Henary hizo una mueca. Acababa de ver a una muchacha leyendo el manuscrito que él llevaba varios años intentando descifrar. Le había demostrado que era uno de los pasajes más significativos de la Historia, pero mucho más antiguo que la Historia en sí. ¿Cómo podía ser? Lo había hecho a la perfección, como si no fuera nada. Y después no sólo había acometido su significado, sino que incluso había señalado algunos errores y había propuesto correcciones.

—Es imposible —le dijo a Catherine—. Adultos con años de estudios no serían capaces de hacer eso. Yo diría que su aptitud es muy superior a la mía, por ejemplo.

—¿Tienes alguna explicación?

Henary abrió las manos en un gesto que rozaba la desesperación.

—La ha asombrado la idea de que fuese difícil, igual que a mí la idea de que fuera fácil.

—Mañana la sentaremos y la interrogaremos como es debido. No es que se muestre lo que se dice taciturna: cuando empieza no hay quien la pare.
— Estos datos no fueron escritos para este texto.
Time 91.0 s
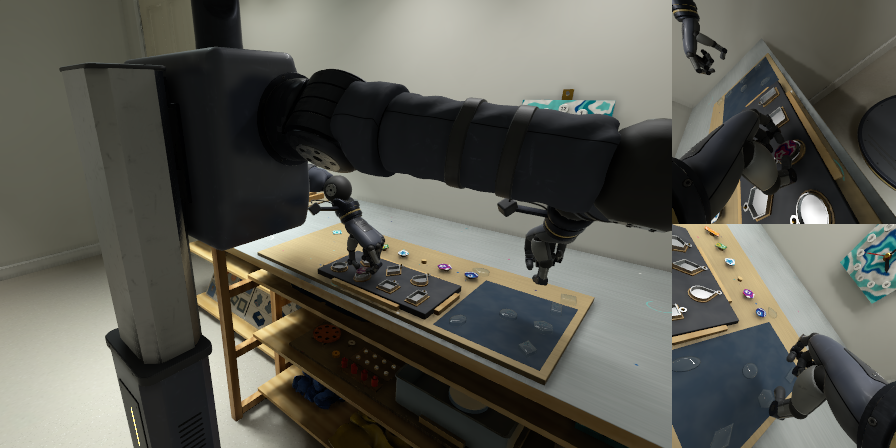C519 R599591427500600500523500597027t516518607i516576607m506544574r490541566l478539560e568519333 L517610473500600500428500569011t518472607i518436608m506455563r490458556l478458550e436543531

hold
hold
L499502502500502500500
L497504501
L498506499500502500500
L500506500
—Averiguaremos quién es y de dónde viene. Después regresaremos a Ossenfud y la llevaré a la habitación restringida, le enseñaré el Anaquel de las Perplejidades. ¿Eres capaz de imaginar lo que aprenderíamos de ella si puede leer todo cuanto hay en esa estancia? ¿Lo que nos puede decir? ¿Lo que estamos a punto de descubrir? Ojalá no celebraras hoy la Festividad. ¿Importaría mucho qué…?

—Importaría, sí. Y lo sabes de sobra. Si los soldados se pueden ocupar de que no corra peligro, estará a salvo.

—Confío en que la proteja algo mucho más fuerte que las espadas.

—¿Qué?

—Su corazón —contestó Henary—. Si de verdad este manuscrito es mágico, lo afirma con claridad. «A ambos les sorprende comprobar que respiran por la boca, casi jadean, aunque no son muy conscientes de que el día es caluroso; el uno está fascinado con el otro…». Hay más cosas que no puedo descifrar, pero es bastante evidente: el manuscrito presagia que se enamora del joven al que conoce en el bosque. Jay va a estar muy ocupado.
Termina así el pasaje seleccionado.